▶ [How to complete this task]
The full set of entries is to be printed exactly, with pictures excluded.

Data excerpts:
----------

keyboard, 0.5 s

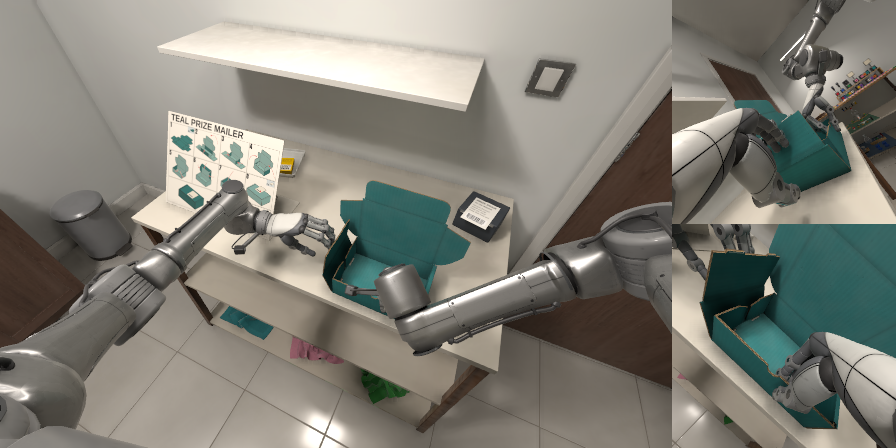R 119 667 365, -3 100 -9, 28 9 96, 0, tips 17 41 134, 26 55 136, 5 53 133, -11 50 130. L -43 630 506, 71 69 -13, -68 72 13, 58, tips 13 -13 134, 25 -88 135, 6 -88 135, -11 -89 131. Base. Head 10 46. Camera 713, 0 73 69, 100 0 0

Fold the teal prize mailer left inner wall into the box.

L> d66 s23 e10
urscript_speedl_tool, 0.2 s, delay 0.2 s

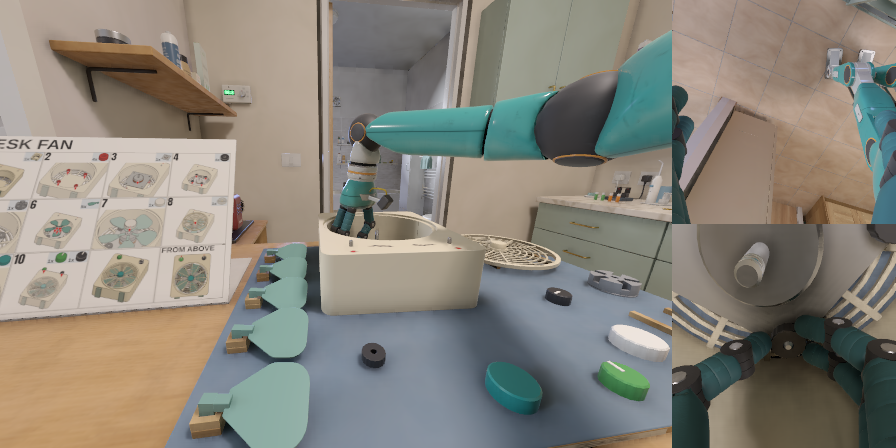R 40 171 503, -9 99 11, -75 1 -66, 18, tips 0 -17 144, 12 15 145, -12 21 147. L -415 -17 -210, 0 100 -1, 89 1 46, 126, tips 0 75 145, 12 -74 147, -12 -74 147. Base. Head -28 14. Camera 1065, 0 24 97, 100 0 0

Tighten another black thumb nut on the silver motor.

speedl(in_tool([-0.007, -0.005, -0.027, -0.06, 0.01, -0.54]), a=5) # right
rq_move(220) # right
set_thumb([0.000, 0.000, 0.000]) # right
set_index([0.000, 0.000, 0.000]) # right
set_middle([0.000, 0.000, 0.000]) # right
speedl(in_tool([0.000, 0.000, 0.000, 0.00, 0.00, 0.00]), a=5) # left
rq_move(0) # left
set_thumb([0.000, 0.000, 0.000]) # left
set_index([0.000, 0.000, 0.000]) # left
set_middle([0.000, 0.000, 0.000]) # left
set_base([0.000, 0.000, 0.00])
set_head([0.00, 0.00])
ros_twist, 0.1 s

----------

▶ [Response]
keyboard, 0.5 s

R 119 667 365, -3 100 -9, 28 9 96, 0, tips 17 41 134, 26 55 136, 5 53 133, -11 50 130. L -43 630 506, 71 69 -13, -68 72 13, 58, tips 13 -13 134, 25 -88 135, 6 -88 135, -11 -89 131. Base. Head 10 46. Camera 713, 0 73 69, 100 0 0

Fold the teal prize mailer left inner wall into the box.

L> d66 s23 e10
urscript_speedl_tool, 0.2 s, delay 0.2 s

R 40 171 503, -9 99 11, -75 1 -66, 18, tips 0 -17 144, 12 15 145, -12 21 147. L -415 -17 -210, 0 100 -1, 89 1 46, 126, tips 0 75 145, 12 -74 147, -12 -74 147. Base. Head -28 14. Camera 1065, 0 24 97, 100 0 0

Tighten another black thumb nut on the silver motor.

speedl(in_tool([-0.007, -0.005, -0.027, -0.06, 0.01, -0.54]), a=5) # right
rq_move(220) # right
set_thumb([0.000, 0.000, 0.000]) # right
set_index([0.000, 0.000, 0.000]) # right
set_middle([0.000, 0.000, 0.000]) # right
speedl(in_tool([0.000, 0.000, 0.000, 0.00, 0.00, 0.00]), a=5) # left
rq_move(0) # left
set_thumb([0.000, 0.000, 0.000]) # left
set_index([0.000, 0.000, 0.000]) # left
set_middle([0.000, 0.000, 0.000]) # left
set_base([0.000, 0.000, 0.00])
set_head([0.00, 0.00])
ros_twist, 0.1 s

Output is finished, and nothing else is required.